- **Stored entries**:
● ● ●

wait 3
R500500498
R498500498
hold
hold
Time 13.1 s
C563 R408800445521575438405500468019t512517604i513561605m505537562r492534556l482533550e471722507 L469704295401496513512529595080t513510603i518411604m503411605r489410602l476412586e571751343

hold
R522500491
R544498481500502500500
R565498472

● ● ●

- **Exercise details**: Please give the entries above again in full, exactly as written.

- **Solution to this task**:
wait 3
R500500498
R498500498
hold
hold
Time 13.1 s
C563 R408800445521575438405500468019t512517604i513561605m505537562r492534556l482533550e471722507 L469704295401496513512529595080t513510603i518411604m503411605r489410602l476412586e571751343

hold
R522500491
R544498481500502500500
R565498472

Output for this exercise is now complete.